The report also said MS-13 has a presence in Travis County, though it characterizes the state as mostly a passing point for the gang.

“While the increase in the presence of the MS-13 grows, it appears that Texas is continually used (as) a transitional zone, as gang members are traveling onward to the U.S. East Coast,” the report says.

The DPS report highlights the challenges and successes of law enforcement agencies across the state charged with disrupting criminal activity of these organizations.

A documented member of the Sureños made headlines earlier this month when he was arrested by immigration officials after being released from the Travis County Jail despite an immigration detainer being filed against him.

The man, identified by authorities as Julio Cesar Mendoza-Caballero, 33, had been deported four times and had a criminal history that included convictions for theft of a firearm, unlawfully carrying a weapon and prostitution.

Authorities also noted that the Bandidos Motorcycle Club is a significant gang in the area and pointed to a simmering rivalry with the Cossacks Motorcycle Club as a reason for a deadly shootout at a Twin Peaks restaurant in Waco that left nine people dead in 2015.

That same year, DPS special agents in Austin, San Antonio and San Marcos executed search and arrest warrants on Texas Mexican Mafia members.

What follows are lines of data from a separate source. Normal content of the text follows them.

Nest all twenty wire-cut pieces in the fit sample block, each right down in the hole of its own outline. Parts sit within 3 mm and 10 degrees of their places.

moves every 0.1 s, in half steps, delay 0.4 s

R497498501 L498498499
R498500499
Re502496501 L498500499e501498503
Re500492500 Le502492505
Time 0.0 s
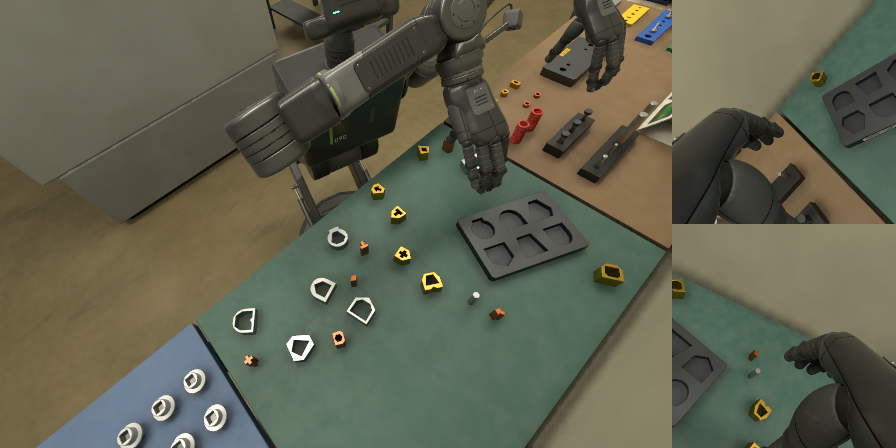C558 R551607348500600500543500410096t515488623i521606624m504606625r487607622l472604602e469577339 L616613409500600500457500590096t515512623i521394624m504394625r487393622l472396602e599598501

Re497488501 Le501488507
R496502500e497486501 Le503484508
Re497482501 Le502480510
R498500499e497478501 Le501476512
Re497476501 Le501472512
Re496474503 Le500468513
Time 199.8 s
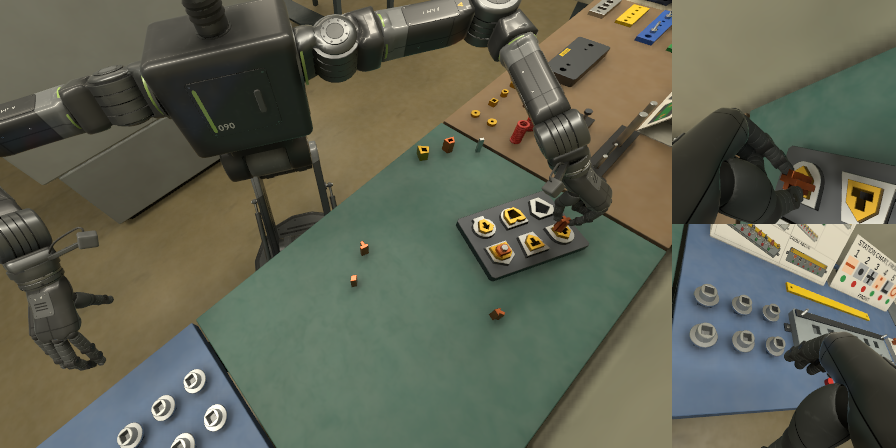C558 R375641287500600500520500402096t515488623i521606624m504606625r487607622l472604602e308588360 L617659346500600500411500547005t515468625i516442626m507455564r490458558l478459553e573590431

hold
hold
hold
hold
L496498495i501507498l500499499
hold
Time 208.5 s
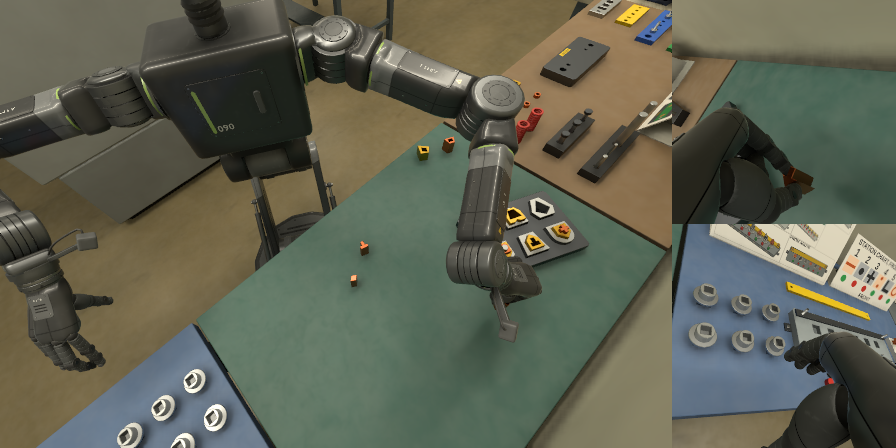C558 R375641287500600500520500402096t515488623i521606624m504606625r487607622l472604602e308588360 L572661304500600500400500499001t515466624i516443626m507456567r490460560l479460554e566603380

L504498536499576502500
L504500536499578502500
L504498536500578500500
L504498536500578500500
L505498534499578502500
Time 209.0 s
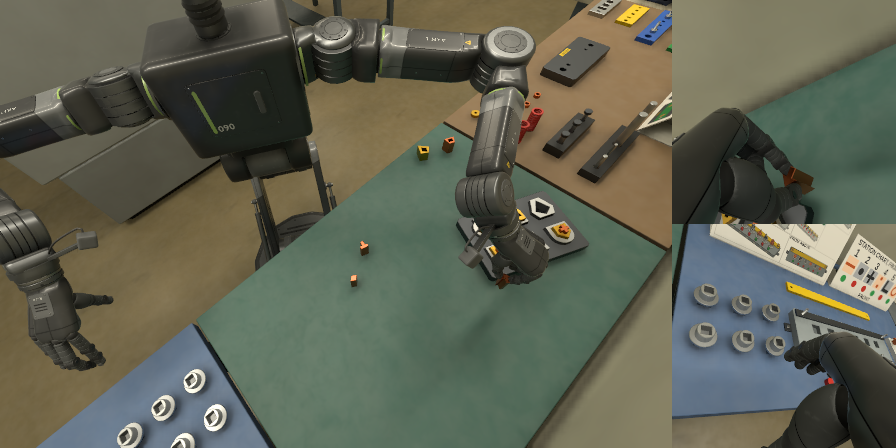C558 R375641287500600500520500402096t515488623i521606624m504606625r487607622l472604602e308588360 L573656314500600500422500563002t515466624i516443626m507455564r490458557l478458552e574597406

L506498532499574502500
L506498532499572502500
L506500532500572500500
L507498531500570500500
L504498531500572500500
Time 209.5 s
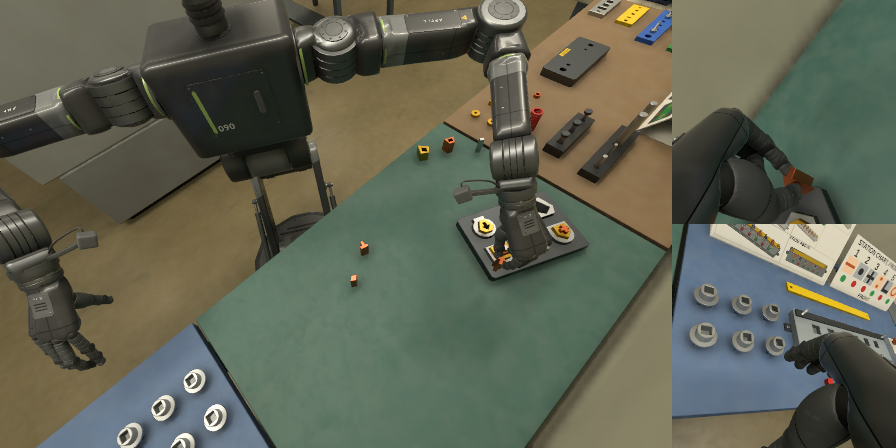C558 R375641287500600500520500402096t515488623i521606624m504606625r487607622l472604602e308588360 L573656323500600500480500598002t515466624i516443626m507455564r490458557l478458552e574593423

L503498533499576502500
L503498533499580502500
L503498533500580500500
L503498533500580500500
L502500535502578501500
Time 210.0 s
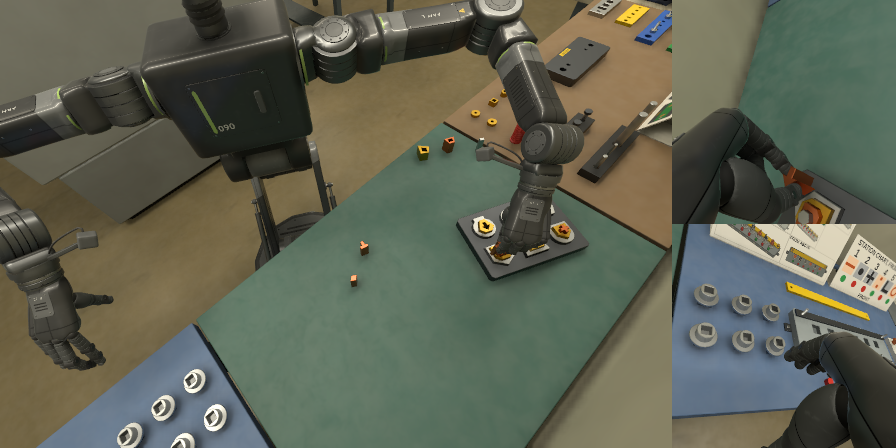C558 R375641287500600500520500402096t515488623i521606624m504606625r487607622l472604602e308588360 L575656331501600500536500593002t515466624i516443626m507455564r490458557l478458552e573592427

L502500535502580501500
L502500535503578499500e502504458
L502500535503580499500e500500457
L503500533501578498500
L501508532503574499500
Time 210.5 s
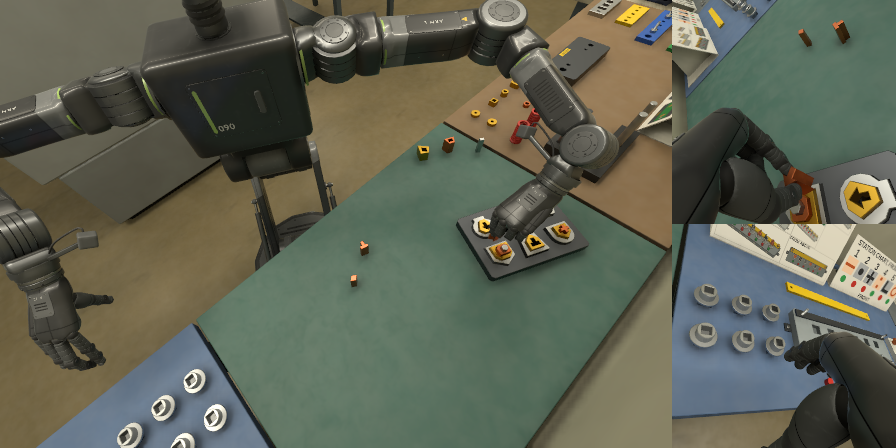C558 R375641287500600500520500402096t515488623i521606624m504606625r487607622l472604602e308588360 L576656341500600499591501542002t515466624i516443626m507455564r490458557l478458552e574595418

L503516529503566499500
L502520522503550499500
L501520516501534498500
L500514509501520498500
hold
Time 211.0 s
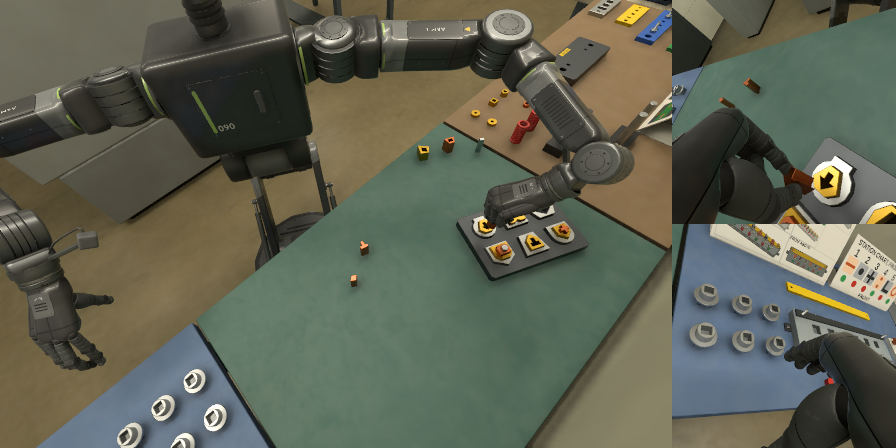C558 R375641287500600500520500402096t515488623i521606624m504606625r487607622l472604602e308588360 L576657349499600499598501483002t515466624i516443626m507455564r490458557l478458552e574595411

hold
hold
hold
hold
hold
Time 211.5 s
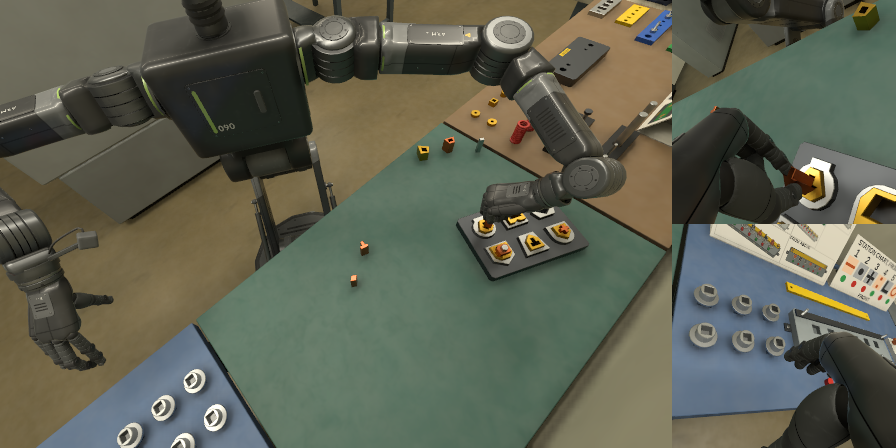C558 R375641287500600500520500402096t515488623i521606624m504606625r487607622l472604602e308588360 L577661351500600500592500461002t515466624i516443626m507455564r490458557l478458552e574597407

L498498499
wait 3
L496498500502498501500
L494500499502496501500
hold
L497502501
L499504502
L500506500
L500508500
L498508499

The operation included Austin police, along with several other local law enforcement agencies, and resulted in six arrests, according to DPS. One of the gang’s suppliers was also picked up at the Eagle Pass border checkpoint for possession with intent to distribute a controlled substance, the agency said.

The assessment said that of all the tier-ranked gang members who entered the Texas corrections system in 2016, 20 percent came from Region Six.

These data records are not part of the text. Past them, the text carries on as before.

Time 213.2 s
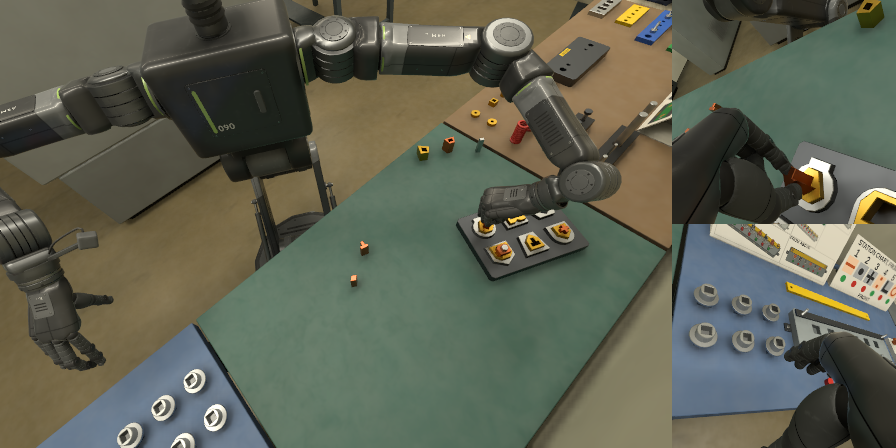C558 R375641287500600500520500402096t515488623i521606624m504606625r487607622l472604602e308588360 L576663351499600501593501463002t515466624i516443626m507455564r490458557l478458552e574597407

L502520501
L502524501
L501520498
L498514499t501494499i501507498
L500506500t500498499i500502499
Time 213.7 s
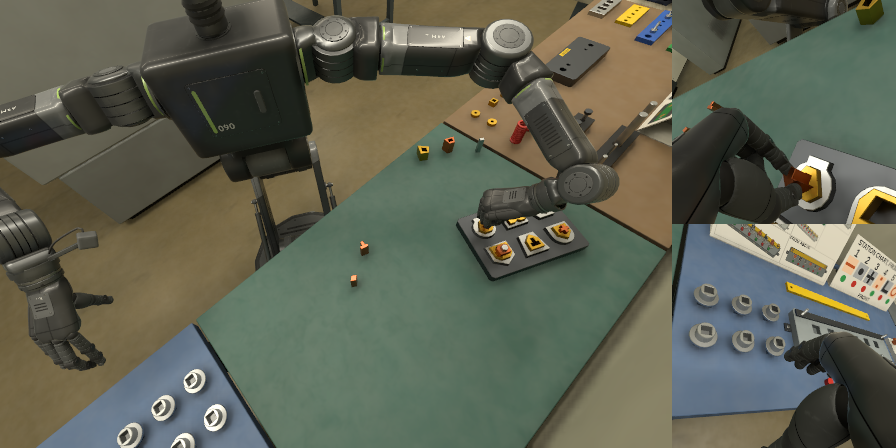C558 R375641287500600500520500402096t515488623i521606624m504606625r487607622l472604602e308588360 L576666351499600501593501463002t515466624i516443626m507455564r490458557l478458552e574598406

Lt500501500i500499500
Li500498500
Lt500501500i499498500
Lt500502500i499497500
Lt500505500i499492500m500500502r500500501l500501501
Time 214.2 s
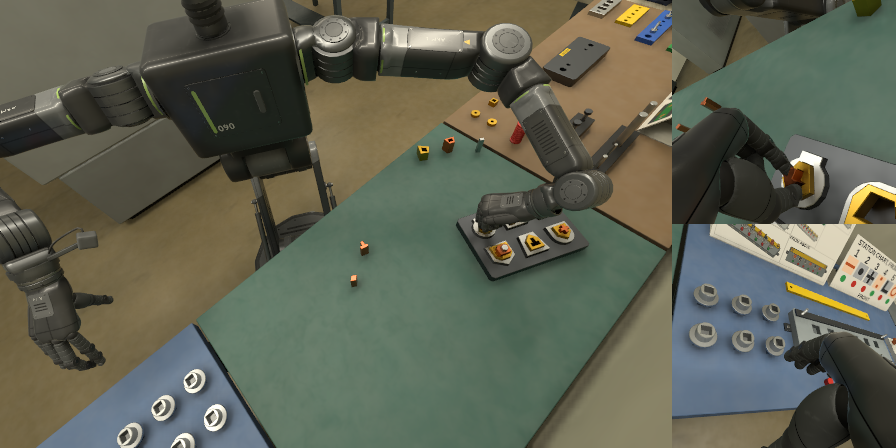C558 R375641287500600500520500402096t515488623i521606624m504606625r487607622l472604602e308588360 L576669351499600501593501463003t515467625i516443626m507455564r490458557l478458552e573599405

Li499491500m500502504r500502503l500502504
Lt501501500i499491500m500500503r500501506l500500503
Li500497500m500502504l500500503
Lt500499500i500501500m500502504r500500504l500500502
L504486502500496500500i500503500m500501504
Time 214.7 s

Travis County sheriff’s Maj. Wes Priddy said gangs compose roughly 10 percent of the county’s jail population, on average. On Thursday, 292 of 2,554 inmates in Travis County were listed as current or former gang members.

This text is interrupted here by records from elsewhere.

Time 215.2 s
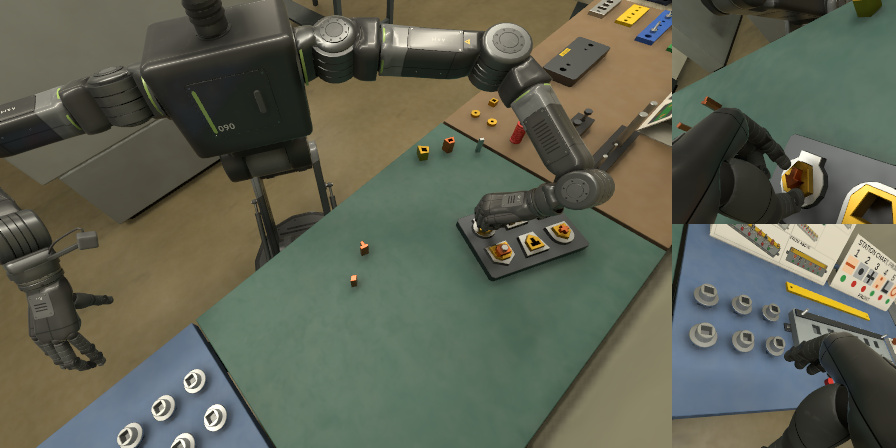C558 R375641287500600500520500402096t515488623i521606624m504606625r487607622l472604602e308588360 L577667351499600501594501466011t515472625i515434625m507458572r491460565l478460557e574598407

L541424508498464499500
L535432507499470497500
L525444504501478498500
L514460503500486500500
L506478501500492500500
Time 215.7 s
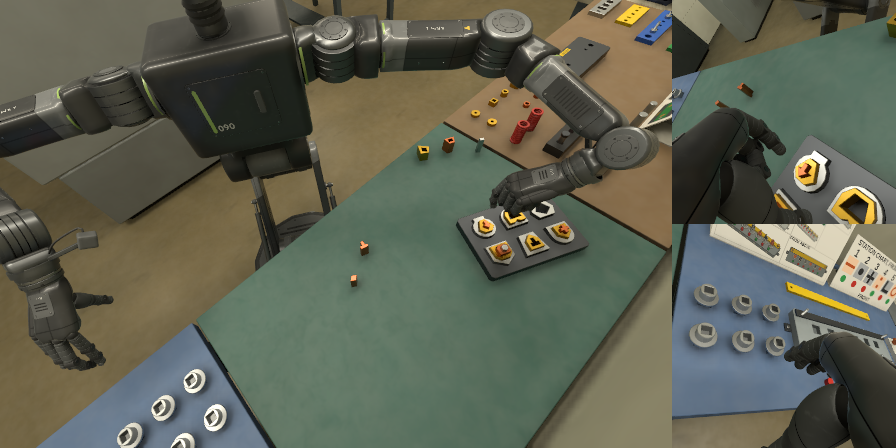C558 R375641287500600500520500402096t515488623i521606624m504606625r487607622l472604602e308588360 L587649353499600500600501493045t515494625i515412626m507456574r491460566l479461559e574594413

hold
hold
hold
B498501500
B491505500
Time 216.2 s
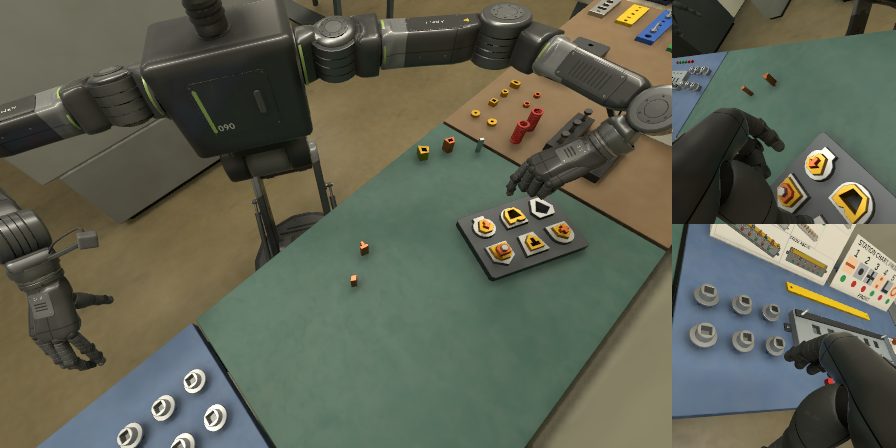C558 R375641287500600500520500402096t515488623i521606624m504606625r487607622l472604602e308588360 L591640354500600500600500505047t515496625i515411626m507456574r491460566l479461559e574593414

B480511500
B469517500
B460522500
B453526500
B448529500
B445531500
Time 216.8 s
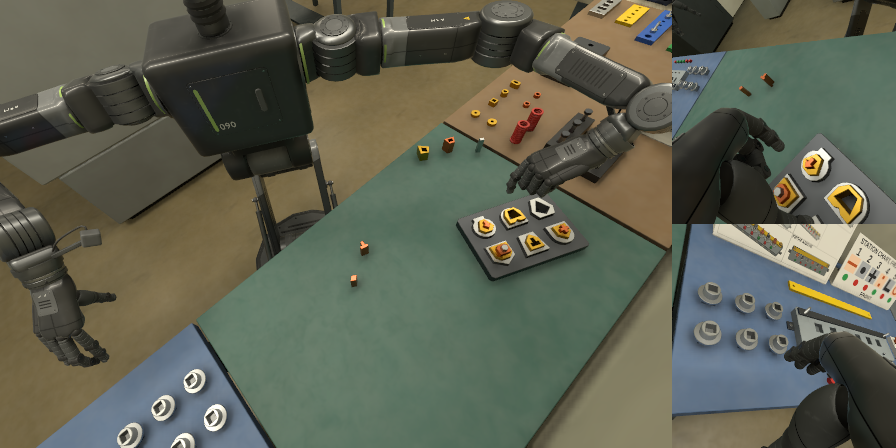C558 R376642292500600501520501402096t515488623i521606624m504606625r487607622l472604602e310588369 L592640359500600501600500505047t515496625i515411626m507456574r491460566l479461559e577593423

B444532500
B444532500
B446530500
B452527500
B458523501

Priddy said that not all gang members bring violence with them into jail but that authorities do have to pay special attention to make sure gang violence doesn’t become an issue.

“With over 10 percent of our population being identified as having a gang affiliation of some sort, it becomes problematic to keep all of those individuals away from each other,” Priddy said.

The report says there are about 100,000 gang members in Texas.

Tier 2 gangs include the Texas Syndicate, the Crips, the Bloods, Partido Revolucionario Mexicano, the Bandidos Motorcycle Club, Barrio Azteca, the Sureños, the Aryan Circle, the Aryan Brotherhood of Texas and the Texas Chicano Brotherhood.

The Texas Syndicate was downgraded to a Tier 2 gang in this year’s assessment due in part to law enforcement efforts to disrupt the gang as well as a siphoning of power from Tango Blast and local Tango cliques both inside and outside of prison.

“The gang, with their lax membership structure, continues to grow largely unrestricted both inside and outside the Texas prison system. When combined, Tango Blast and Tango cliques have the largest membership levels in Texas, and even individual cliques are outnumbering most gangs,” the report said. “Tango members engage in a variety of crimes across the state, including transnational crimes along the Mexico border.”

Tier 3 gangs include the Gangster Disciples, Hermandad de Pistoleros Latinos, Paisas/Mexicles, 18th Street, the Tri-City Bombers and Raza Unida.